A command line tool for Unicode encoding and decoding.
The original repo is HERE on bitbucket.
Authors: Tore Banta, Derek Shang
- Given only a string as its input, EncodingHelper prints out a summary of its Unicode contents.
> java EncodingHelper être
String: être
Code points: U+00EA U+0074 U+0072 U+0065
UTF-8: \xC3\xAA\x74\x72\x65
- If the string contains only a single character, then it includes the name of the character in the summary.
> java EncodingHelper é
Character: é
Code point: U+00E9
Name: LATIN SMALL LETTER E WITH ACUTE
UTF-8: \xC3\xA9
- Output type can be specified with the
--output
argument.
> java EncodingHelper --output utf8 être
\xC3\xAA\x74\x72\x65
Short argument name (-o
) is also supported.
- Input type can be specified as well using the
--input
argument.
> java EncodingHelper --input codepoint U+00E9
Character: é
Code point: U+00E9
Name: LATIN SMALL LETTER E WITH ACUTE
UTF8: \xC3\xA9
Short argument name (-i
) is also supported.
- The user can specify both input and output types, specifying them in an arbitrary order and with short or long names for either.
> java EncodingHelper --input utf8 --output codepoint '\xC3\xAA'
U+00EA
> java EncodingHelper -i utf8 -o codepoint '\xC3\xAA'
U+00EA
> java EncodingHelper --output codepoint -i utf8 '\xC3\xAA'
U+00EA
- Every input type supports multi-character input, including codepoints. Multiple codepoints can be passed in either as multiple arguments, or as a single space-separated argument.

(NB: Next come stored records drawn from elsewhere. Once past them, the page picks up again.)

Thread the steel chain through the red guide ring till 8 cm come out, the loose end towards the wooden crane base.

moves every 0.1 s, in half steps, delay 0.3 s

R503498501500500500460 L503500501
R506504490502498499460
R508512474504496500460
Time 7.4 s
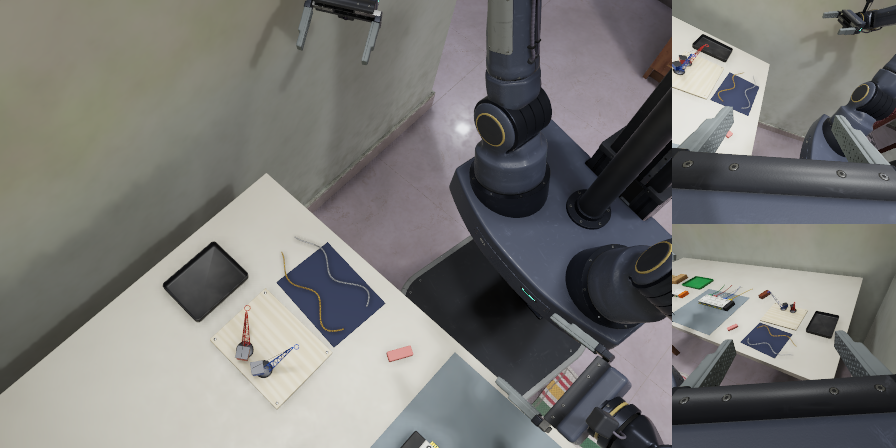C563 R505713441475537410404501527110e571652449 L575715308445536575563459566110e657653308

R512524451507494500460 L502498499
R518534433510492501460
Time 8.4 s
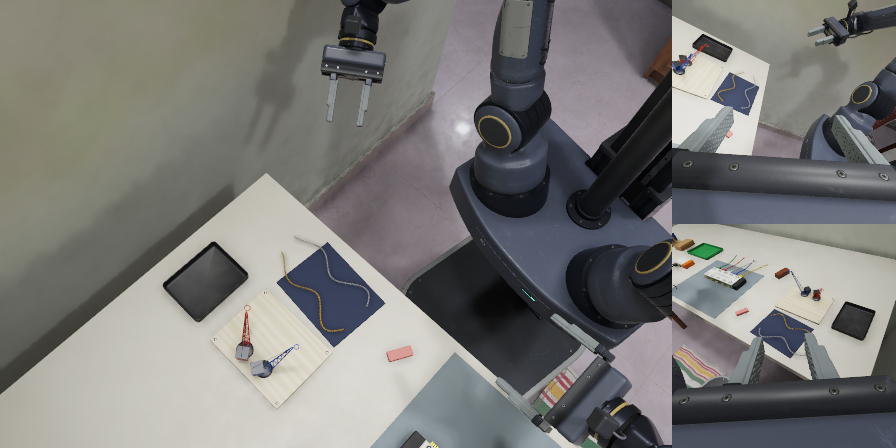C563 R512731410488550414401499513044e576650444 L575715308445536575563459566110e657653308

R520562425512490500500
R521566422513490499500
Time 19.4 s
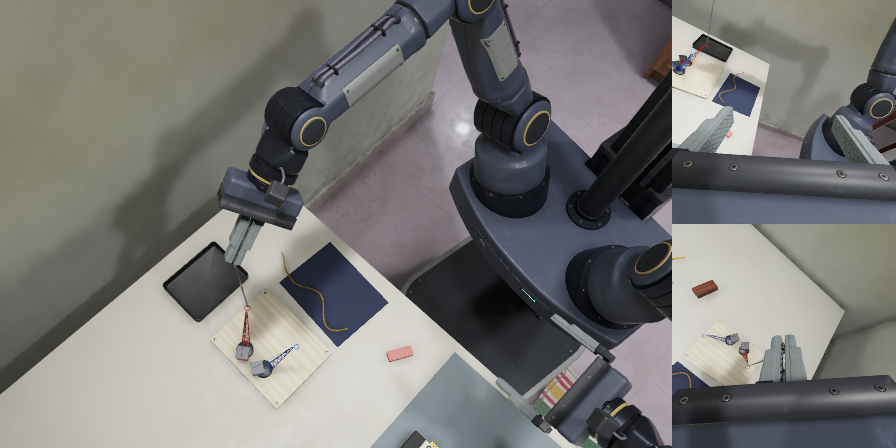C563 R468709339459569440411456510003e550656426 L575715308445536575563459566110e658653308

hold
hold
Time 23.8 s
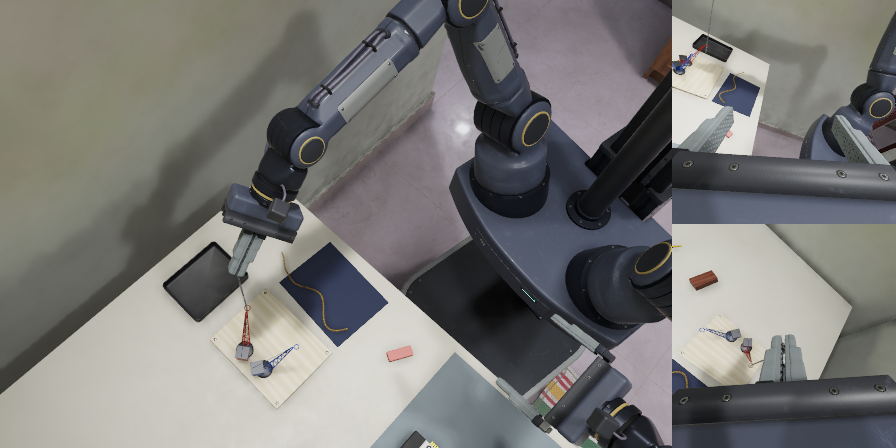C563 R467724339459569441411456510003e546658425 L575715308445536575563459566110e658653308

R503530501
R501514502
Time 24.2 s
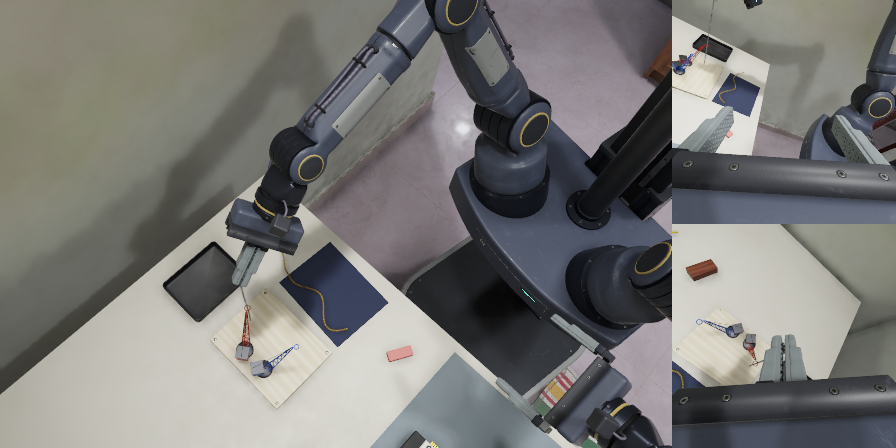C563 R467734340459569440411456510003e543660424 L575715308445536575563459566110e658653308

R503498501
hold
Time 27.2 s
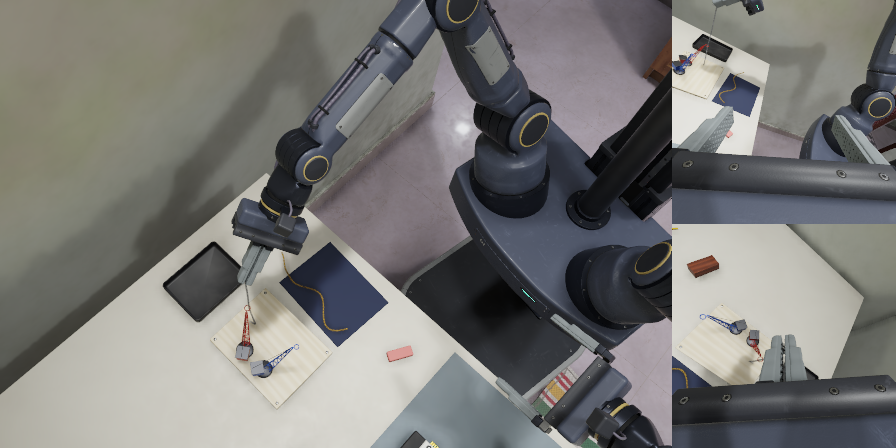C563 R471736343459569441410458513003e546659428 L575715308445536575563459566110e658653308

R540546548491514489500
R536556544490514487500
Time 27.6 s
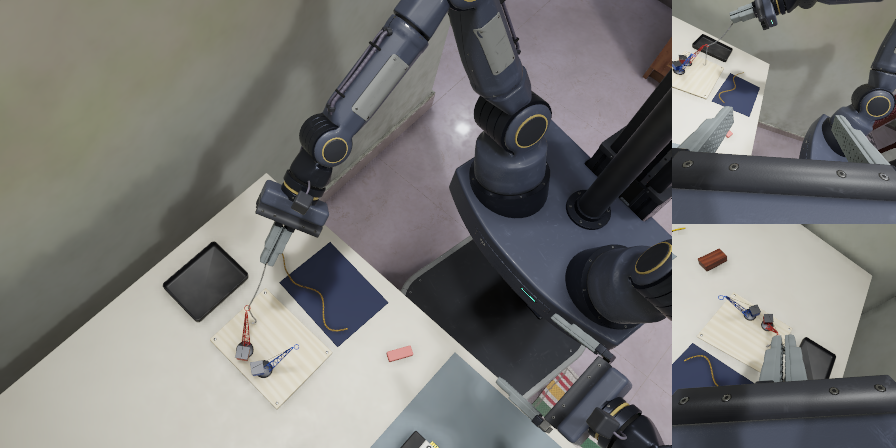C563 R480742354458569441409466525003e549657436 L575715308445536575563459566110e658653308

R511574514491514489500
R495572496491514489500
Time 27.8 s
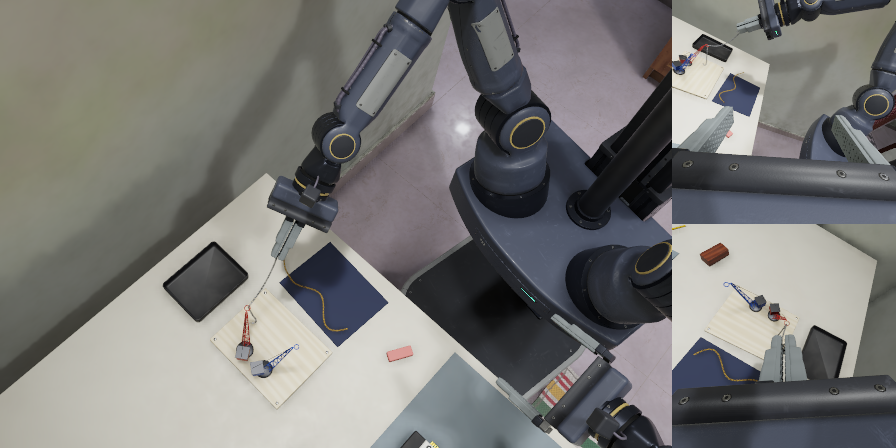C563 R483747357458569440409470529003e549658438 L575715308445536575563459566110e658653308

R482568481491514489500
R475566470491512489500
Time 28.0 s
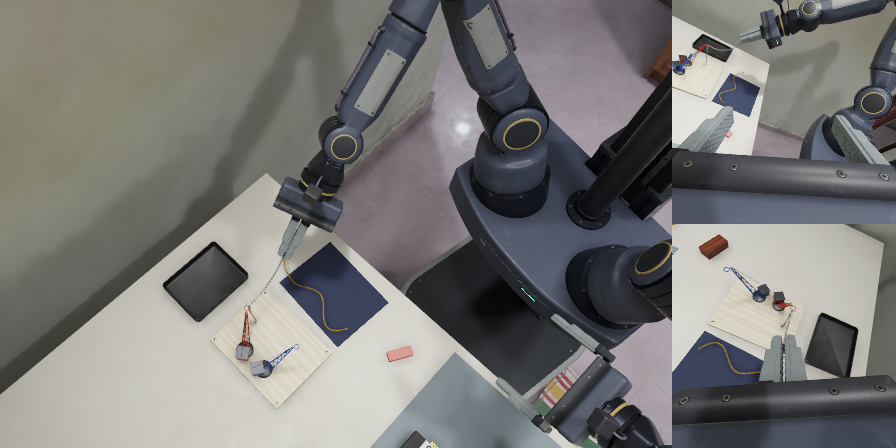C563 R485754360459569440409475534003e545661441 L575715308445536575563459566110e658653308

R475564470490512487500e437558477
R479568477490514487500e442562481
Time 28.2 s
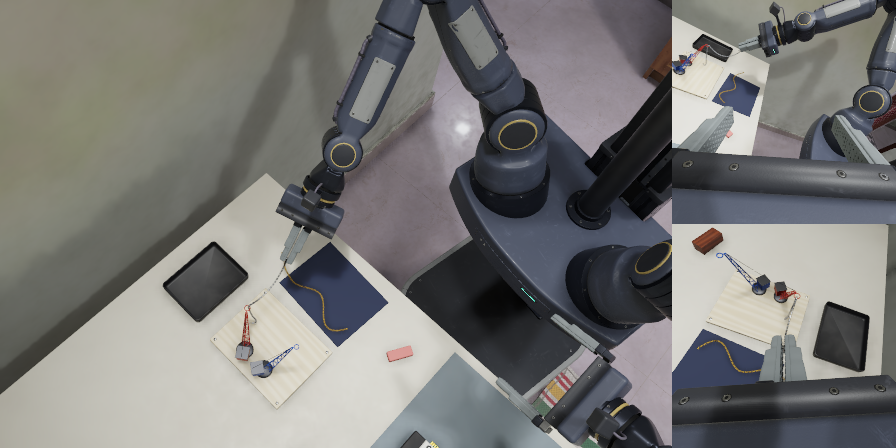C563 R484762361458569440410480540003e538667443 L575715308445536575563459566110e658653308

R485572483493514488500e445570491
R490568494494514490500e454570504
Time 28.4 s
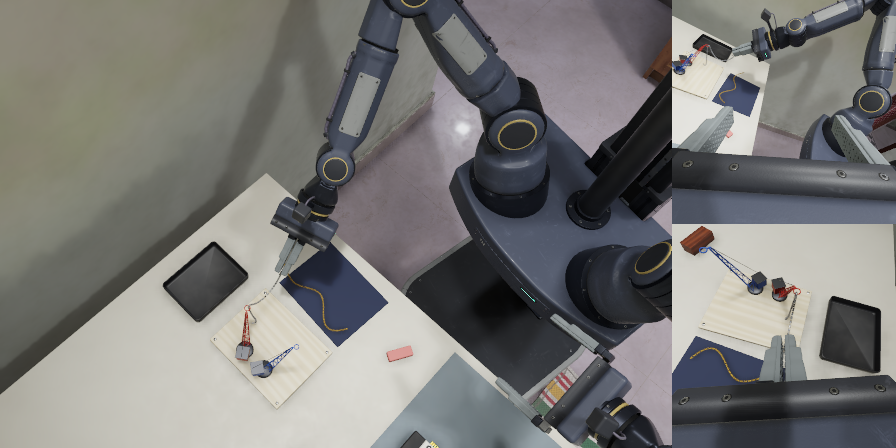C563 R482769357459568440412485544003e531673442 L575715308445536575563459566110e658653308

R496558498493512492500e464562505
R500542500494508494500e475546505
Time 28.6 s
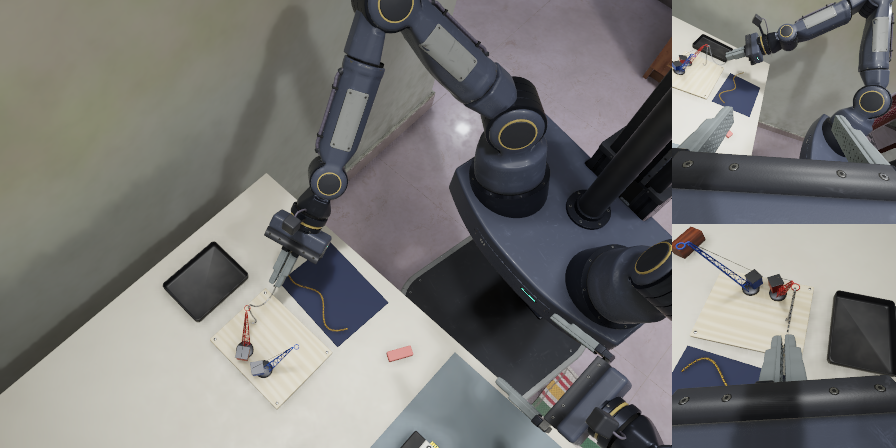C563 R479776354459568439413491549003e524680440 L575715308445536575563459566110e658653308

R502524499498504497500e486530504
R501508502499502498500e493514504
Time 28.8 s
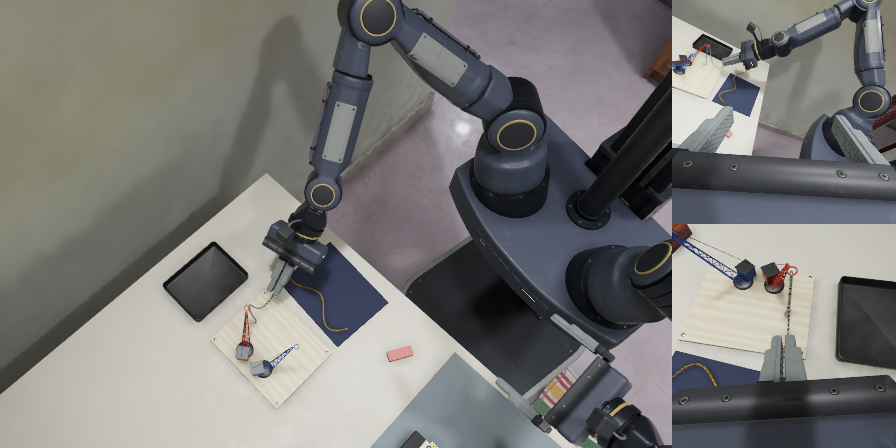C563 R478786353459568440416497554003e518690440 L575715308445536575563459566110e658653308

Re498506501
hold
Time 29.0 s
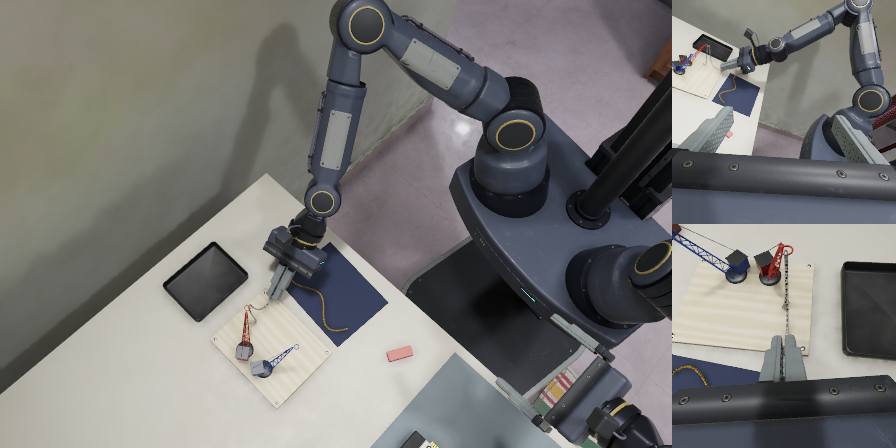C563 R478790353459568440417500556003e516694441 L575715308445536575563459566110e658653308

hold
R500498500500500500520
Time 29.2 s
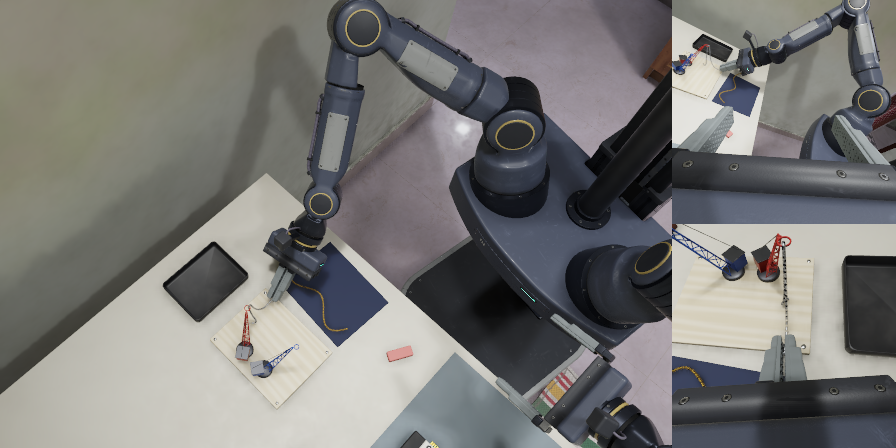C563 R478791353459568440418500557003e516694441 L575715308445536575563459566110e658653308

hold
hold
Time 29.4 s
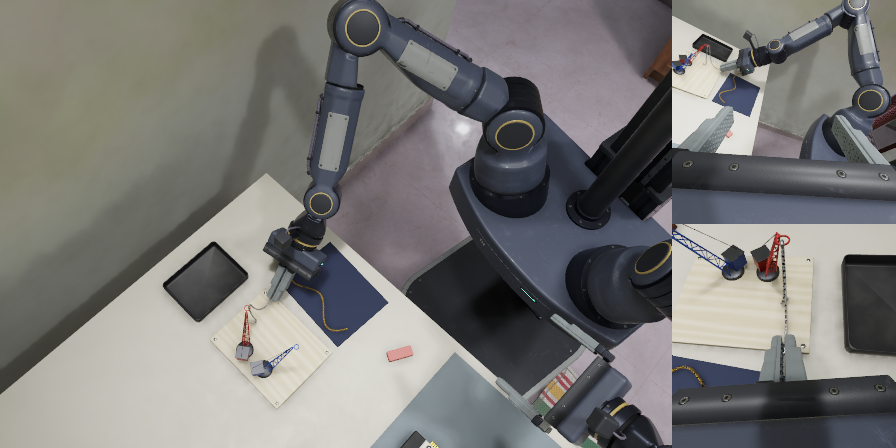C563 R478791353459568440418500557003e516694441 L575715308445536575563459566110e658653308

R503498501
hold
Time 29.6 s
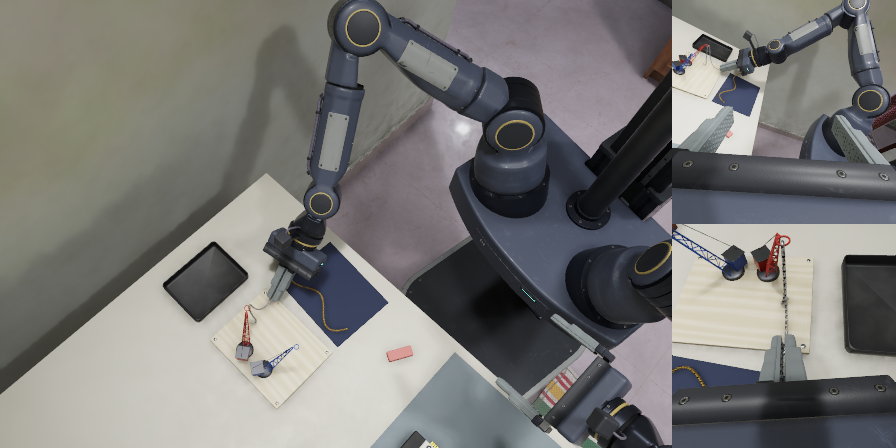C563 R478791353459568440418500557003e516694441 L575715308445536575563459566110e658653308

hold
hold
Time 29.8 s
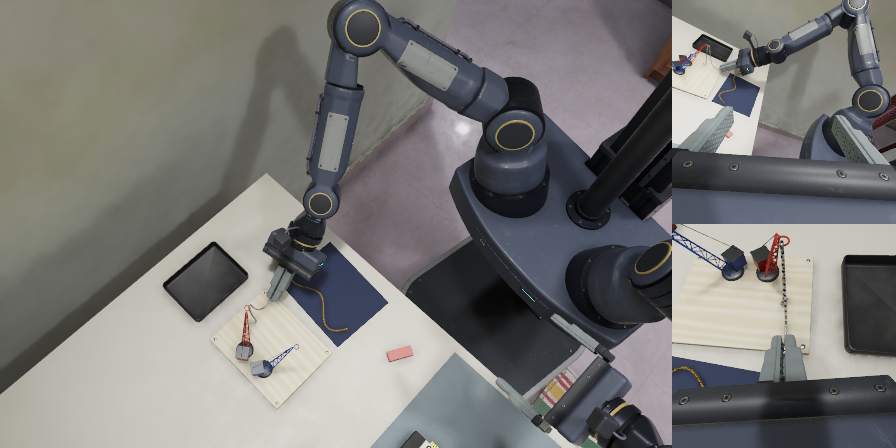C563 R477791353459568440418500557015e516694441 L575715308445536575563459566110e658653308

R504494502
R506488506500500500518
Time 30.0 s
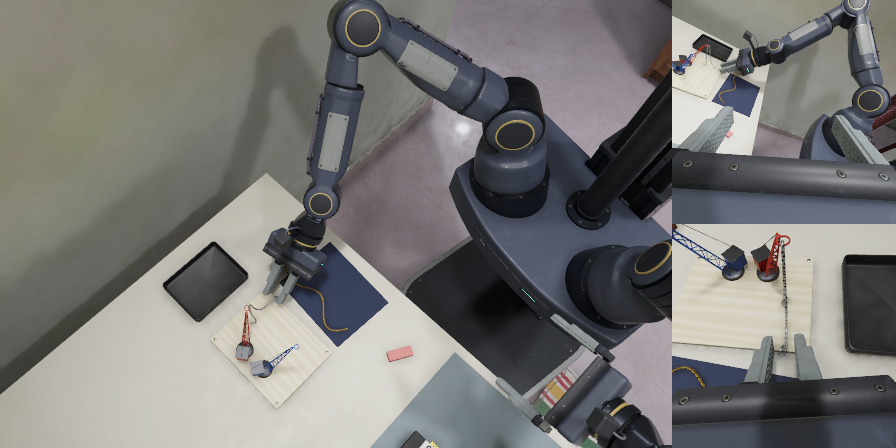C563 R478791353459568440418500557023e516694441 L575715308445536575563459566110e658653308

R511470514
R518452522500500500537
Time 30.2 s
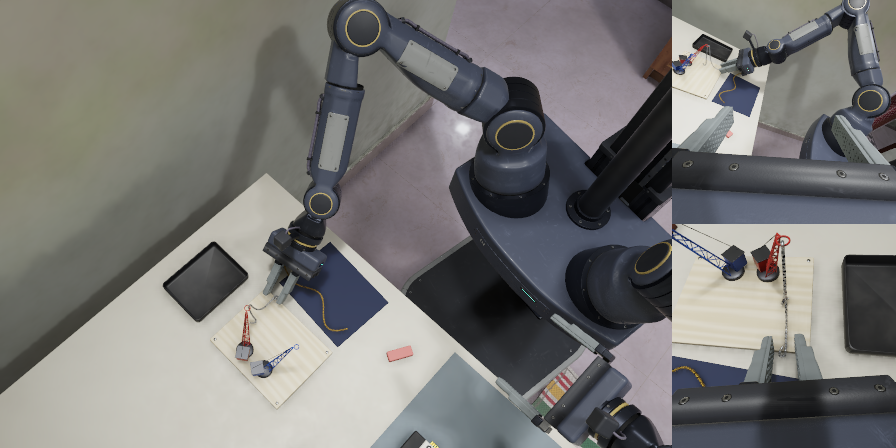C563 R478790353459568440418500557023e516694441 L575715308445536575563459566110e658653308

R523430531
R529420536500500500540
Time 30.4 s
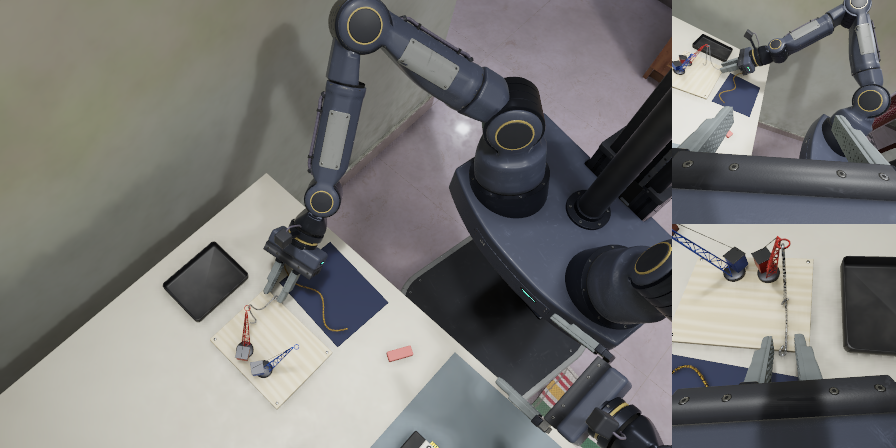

> java EncodingHelper -i codepoint -o utf8 U+00EA U+0074 U+0072 U+0065
\xC3\xAA\x74\x72\x65
> java EncodingHelper -i codepoint -o utf8 "U+00EA U+0074 U+0072 U+0065"
\xC3\xAA\x74\x72\x65
- The 'lang' output argument returns the unicode group which a character belongs to.
> java EncodingHelper Щ
Character: Щ
Code point: U+0429
Name: CYRILLIC CAPITAL LETTER SHCHA
UTF-8: \xD0\xA9
Group: Cyrillic
> java EncodingHelper -o lang Щ
Char 1: Щ, Group: Cyrillic
- If no arguments are given, then EncodingHelper prints out a helpful usage message.